Here’s a great trivia question:

Who was the youngest enlisted soldier in the Civil War?

The answer: Eight-year-old Avery Brown, drummer boy for Company C, 31st Ohio Volunteer Infantry.

On April 15, 1861, three days after the bombardment of Fort Sumter, an urgent call was made for Union volunteers. Samuel Mott responded in August with a group of men from Delphos, Ohio. They were prepared to enlist, but only if one provision was met.

“I have come here with 101 men,” Mott said, “who are ready to enlist on one condition – that our drummer-boy be mustered in with us and permitted to go to the front. Otherwise we disband right here and return home.”

The Army needed men. So, reluctantly, permission was granted. And, Avery Brown – a 4-foot-6, blue eyed, red-haired fatherless boy – became a Union soldier. He had tried to enlist twice previously, but had been denied until his friend – now Capt. Mott – made his ultimatum.

Brown’s unit was assimilated into the 118th Ohio Volunteer Infantry and Avery served with the Delphos contingent on the front lines for 18 months during some of the bloodiest battles the 118th fought, until illness forced him to take a disability discharge in 1863. By the time of his discharge, he had suffered from mumps, measles and rheumatism, the latter making it necessary for him to quit the Army. Stoic in the face of so much human suffering, the young boy had tears in his eyes as he left his company for the last time. In June and July of 1865, the majority of the unit’s survivors were mustered out. Of the 1,000 men enlisted in the 188th Regiment, only 400 returned home.

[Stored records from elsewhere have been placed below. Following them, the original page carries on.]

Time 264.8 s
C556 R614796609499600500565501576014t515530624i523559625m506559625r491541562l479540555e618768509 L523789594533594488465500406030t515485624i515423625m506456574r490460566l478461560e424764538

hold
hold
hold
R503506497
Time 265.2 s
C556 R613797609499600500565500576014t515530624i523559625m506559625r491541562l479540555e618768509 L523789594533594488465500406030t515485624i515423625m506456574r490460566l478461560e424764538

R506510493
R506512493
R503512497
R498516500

Avery was presented with a captured Confederate drum at Burton’s Station, Va., an instrument he carried throughout his enlistment. It earned him the title of “Drummer Boy of Cumberland.”

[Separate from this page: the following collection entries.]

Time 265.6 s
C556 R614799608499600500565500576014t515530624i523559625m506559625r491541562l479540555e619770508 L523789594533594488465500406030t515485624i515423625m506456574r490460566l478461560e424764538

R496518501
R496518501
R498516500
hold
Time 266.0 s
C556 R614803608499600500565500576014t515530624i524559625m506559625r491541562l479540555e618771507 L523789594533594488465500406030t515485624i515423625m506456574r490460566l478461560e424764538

After his discharge, Brown lived in Delphos for three years. In 1866, he moved to Elkhart, Ind., where he worked as a stonecutter and musician. During the next 25 years, Avery organized bands throughout Indiana, Michigan and Ohio, becoming one of the Hoosier state’s best-known solo cornetists. He became close friends with Charles Gerard Conn, who owned the Elkhart-based Conn Musical Instrument Company and became a member of Conn’s Veteran Light Artillery, the only all-veteran company of its kind to be formed following the war. Due to his friendship with Conn, Avery was in a unique position to test every new Conn cornet model as it came out of the factory. In recognition of Avery Brown’s service to his country, and as a tribute to their friendship, Conn presented Avery with a special gold-plated engraved cornet, which became Avery’s most cherished possession.

Avery and his wife, Cynthia, left Elkhart during the 1890s to move to Texas, Wisconsin, and then Michigan, but they returned to Elkhart a few years later, where he lived the remainder of his years.

The youngest Civil War veteran died at his Elkhart home on Nov. 2, 1904 and is buried in Elkhart’s Grace Lawn Cemetery. The captured Confederate drum he played is on display at the Elkhart County Historical Museum in Bristol, Ind., along with his discharge papers and a tintype photograph of the young “Drummer Boy Of Cumberland.”